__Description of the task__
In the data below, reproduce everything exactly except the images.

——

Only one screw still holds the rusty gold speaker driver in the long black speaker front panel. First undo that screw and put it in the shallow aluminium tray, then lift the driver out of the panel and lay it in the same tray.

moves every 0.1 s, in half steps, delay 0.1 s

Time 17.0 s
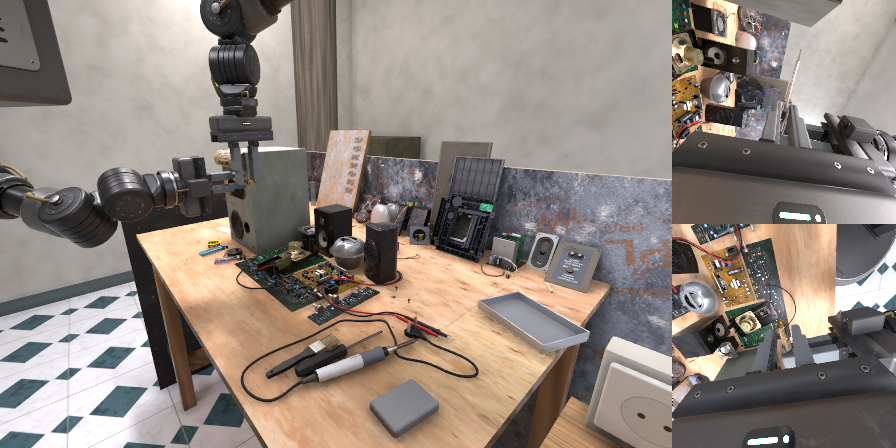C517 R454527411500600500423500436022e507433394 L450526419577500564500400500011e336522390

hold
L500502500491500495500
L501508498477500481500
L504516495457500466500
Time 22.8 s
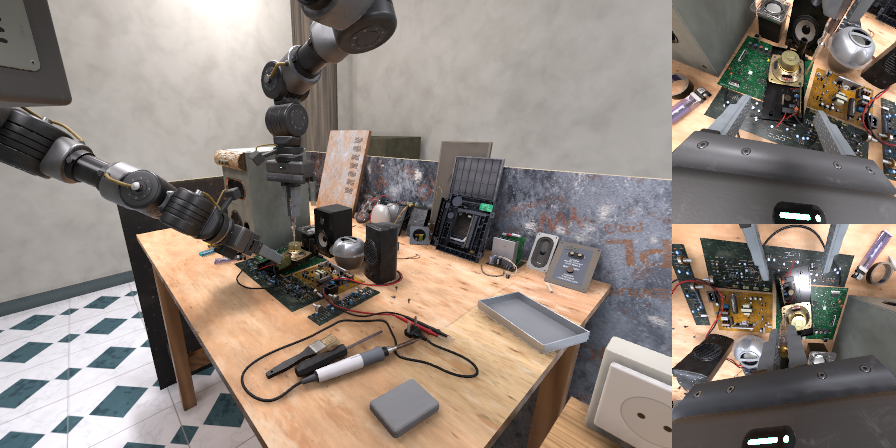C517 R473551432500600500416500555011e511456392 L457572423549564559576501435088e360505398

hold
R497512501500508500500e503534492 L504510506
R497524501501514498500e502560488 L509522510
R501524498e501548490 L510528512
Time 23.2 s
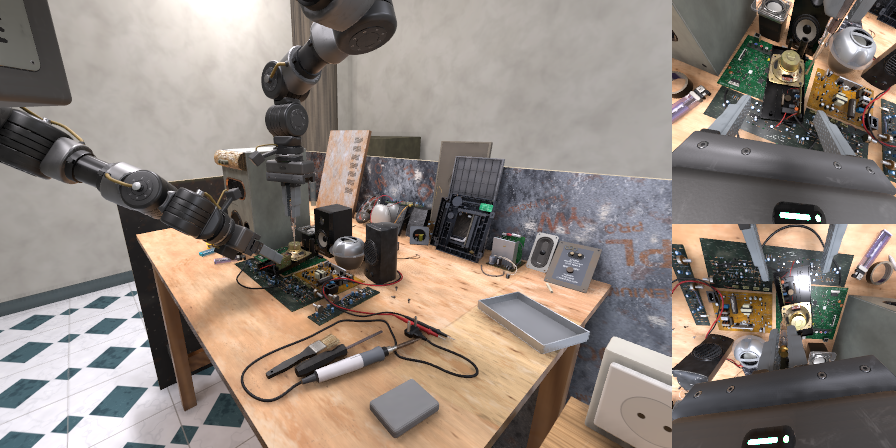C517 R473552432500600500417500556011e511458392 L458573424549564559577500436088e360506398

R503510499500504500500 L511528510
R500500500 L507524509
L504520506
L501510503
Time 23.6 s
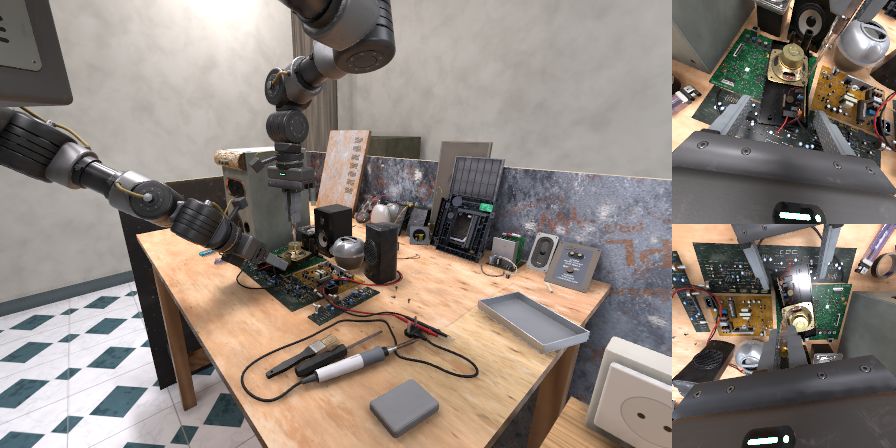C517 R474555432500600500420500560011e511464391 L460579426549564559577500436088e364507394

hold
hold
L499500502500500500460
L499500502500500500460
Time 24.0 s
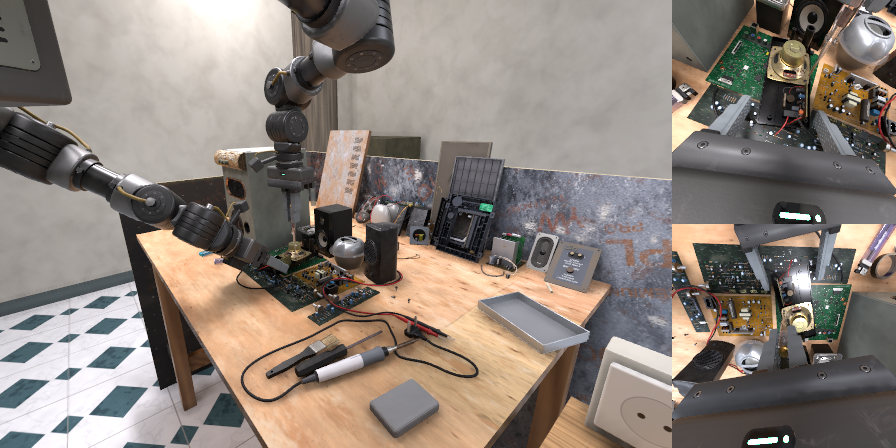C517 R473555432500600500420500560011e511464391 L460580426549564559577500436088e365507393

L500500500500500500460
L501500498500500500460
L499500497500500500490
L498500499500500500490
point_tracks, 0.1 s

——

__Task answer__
Only one screw still holds the rusty gold speaker driver in the long black speaker front panel. First undo that screw and put it in the shallow aluminium tray, then lift the driver out of the panel and lay it in the same tray.

moves every 0.1 s, in half steps, delay 0.1 s

Time 17.0 s
C517 R454527411500600500423500436022e507433394 L450526419577500564500400500011e336522390

hold
L500502500491500495500
L501508498477500481500
L504516495457500466500
Time 22.8 s
C517 R473551432500600500416500555011e511456392 L457572423549564559576501435088e360505398

hold
R497512501500508500500e503534492 L504510506
R497524501501514498500e502560488 L509522510
R501524498e501548490 L510528512
Time 23.2 s
C517 R473552432500600500417500556011e511458392 L458573424549564559577500436088e360506398

R503510499500504500500 L511528510
R500500500 L507524509
L504520506
L501510503
Time 23.6 s
C517 R474555432500600500420500560011e511464391 L460579426549564559577500436088e364507394

hold
hold
L499500502500500500460
L499500502500500500460
Time 24.0 s
C517 R473555432500600500420500560011e511464391 L460580426549564559577500436088e365507393

L500500500500500500460
L501500498500500500460
L499500497500500500490
L498500499500500500490
point_tracks, 0.1 s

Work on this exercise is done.